Note that if $f(s)$ is an analytic function in some vertical strip $a \le \sigma \le b$ (or has finitely many isolated singularities inside the strip) and $f(\sigma+it) \to 0, |t| \to \infty$ uniformly in $\sigma \in [a,b]$, then the convergence of the integral $\int_{c-i\infty}^{c+i\infty}f(s)ds$ for one single $a \le c \le b$ implies the convergence and the fact that the integral is the same for all $a \le \sigma \le b$; if we have isolated singularities at some $\sigma_1, ..\sigma_k$, the integral above still exists for all $\sigma \ne \sigma_k$ but the value changes each time we pass through a singularity (by $2\pi i$ times) appropriate residue.

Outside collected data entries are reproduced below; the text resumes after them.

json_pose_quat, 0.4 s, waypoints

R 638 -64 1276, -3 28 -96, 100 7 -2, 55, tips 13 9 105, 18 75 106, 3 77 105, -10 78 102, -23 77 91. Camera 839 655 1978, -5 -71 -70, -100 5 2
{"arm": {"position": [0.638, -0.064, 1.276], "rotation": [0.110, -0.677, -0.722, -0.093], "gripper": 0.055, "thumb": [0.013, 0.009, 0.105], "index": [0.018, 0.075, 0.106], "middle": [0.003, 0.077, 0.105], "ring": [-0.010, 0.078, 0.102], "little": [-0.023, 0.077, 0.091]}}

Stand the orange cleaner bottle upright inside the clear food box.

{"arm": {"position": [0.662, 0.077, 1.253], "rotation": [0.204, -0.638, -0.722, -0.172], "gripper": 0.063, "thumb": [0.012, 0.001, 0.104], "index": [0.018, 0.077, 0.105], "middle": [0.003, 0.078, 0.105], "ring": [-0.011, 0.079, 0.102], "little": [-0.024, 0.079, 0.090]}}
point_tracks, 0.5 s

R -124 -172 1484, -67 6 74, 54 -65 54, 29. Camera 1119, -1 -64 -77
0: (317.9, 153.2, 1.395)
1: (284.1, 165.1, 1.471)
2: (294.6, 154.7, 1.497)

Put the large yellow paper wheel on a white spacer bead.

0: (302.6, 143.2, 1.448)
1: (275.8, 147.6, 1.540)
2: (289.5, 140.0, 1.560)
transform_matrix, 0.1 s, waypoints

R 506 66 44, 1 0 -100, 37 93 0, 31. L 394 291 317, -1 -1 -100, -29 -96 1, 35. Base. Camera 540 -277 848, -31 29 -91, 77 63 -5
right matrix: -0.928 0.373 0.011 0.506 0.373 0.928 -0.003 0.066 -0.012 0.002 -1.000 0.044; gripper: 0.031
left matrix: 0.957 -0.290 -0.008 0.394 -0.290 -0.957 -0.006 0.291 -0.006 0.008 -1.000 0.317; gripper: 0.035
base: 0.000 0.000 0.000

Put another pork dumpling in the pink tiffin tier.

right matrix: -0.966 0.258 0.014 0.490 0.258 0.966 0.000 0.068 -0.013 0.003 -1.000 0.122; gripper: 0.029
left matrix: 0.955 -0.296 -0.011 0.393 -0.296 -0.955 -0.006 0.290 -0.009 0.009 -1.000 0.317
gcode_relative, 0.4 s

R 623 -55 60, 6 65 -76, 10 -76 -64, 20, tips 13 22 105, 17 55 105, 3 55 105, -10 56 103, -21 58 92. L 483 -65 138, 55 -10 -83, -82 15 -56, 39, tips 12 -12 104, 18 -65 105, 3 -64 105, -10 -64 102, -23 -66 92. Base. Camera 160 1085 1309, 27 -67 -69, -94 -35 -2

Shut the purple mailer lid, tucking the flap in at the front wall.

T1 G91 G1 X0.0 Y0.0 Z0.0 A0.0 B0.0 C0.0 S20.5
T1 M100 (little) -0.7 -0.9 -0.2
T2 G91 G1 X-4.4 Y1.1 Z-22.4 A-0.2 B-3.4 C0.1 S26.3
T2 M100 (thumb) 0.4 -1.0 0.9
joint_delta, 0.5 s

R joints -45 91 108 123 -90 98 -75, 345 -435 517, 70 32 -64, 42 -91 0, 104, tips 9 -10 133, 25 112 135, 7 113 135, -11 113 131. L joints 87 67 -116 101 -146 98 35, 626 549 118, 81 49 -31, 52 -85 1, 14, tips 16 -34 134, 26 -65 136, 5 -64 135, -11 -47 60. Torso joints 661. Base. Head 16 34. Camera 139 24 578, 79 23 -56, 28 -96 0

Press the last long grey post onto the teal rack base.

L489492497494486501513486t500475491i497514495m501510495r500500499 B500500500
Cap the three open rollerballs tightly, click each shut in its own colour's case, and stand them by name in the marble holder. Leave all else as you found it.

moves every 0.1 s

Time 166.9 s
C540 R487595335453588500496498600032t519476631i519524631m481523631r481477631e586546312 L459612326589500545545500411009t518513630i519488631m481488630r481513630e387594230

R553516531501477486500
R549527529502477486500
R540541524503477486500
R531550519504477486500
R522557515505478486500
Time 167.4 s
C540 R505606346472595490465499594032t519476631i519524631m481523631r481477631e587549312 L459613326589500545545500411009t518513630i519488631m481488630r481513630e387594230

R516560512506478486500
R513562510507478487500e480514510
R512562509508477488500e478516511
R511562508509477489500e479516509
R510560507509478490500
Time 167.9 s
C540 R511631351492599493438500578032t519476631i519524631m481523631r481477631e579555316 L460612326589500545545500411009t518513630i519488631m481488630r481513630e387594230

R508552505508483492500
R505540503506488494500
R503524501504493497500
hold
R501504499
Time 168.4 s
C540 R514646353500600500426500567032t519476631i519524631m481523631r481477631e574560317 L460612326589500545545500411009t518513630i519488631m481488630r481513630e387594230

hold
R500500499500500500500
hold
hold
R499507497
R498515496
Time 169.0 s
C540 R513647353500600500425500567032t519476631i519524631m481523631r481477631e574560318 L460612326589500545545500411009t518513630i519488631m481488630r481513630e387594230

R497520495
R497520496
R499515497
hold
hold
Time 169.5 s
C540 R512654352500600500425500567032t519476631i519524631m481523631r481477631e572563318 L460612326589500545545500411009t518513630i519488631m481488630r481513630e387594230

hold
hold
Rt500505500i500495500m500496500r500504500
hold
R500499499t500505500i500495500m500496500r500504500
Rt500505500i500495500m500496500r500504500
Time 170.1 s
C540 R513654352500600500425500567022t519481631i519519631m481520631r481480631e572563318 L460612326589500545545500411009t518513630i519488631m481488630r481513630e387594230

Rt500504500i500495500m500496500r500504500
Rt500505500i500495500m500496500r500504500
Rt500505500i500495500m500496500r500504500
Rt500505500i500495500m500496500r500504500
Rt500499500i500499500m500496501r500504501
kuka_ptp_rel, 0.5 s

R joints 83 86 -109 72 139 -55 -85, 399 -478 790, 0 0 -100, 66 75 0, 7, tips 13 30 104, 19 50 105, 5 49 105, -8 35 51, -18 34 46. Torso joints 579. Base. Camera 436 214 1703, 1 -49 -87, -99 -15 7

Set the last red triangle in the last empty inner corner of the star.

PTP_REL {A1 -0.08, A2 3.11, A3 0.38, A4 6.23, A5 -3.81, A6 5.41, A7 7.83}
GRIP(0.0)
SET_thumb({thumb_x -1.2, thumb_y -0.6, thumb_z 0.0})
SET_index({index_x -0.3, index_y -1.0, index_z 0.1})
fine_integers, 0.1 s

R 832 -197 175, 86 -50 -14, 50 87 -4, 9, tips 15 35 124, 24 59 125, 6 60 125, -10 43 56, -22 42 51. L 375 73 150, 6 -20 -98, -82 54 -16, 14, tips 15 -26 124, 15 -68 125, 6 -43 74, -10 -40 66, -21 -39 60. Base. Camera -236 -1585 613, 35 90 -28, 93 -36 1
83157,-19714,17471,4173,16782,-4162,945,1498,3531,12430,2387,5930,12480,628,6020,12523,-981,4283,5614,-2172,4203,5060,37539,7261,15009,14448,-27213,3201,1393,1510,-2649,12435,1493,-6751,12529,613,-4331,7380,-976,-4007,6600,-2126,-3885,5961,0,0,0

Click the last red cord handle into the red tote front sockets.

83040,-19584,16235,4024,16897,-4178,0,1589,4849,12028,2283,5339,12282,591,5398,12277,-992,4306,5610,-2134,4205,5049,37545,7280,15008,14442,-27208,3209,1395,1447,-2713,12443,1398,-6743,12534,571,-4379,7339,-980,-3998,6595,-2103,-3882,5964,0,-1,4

Proof: Fix $a \le \sigma \le b$ and wlog assume $\sigma \le c$ Take large $T_2 >T_1$. By Cauchy $\int_{R_{\pm}} f(s)ds=0$ where $R_{\pm}$ are the oriented rectangles with vertices at $\sigma \pm iT_{1,2}, c \pm iT_{1,2}$ where we choose the same sign in each.
By hypothesis (uniform convergence to $0$ as $|T| \to \infty$ of $f(x+iT)$) we have $$\int_{\sigma}^c|f(x\pm iT_{1,2})|dx \to 0, T_2>T_1 \to \infty$$ and since the convergence of $\int_{c-i\infty}^{c+i\infty}f(s)ds$ is equivalent to the fact that $\int_{c -iT_2}^{c-iT_1}f(s)ds+\int_{c +iT_1}^{c+iT_2}f(s)ds \to 0$ we get that the same limit holds for $\sigma$ integrals so $\int_{\sigma-i\infty}^{\sigma+i\infty}f(s)ds$ converges too.
Now using the rectangle with vertices at $\sigma \pm iT_1, c \pm iT_1$ we see that up to the horizontal integrals that go to $0$ the integrals on line $\sigma$ and $c$ are either equal if there is no singularity in between or differ by the appropriate residues if there are finitely many singularities, hence part $2$ (where we choose the height larger than the singularities heights which are finite in number by hypothesis)
In particular for $F(s)=\frac{e^{sx}}{s-a}$ we notice that $|F(s)| \sim \frac{e^{\sigma x}}{|t|}$ for large $t$ where $s=\sigma+it$ as usual (note that we use $x$ instead of $t$ vs OP) and when $\sigma$ stays in a bounded interval (and $x$ is fixed or stays in a bounded interval too), this converges uniformly to $0$ as $|t| \to \infty$ hence the result above applies and we can move integrals to the left of $a$ but their values changes by the approriate residue.
This procedure is very general and allows for the explicit computation of many integrals as above by moving the line of integration and picking up residues, though of course we require the uniform convergence to $0$ in the hypothesis.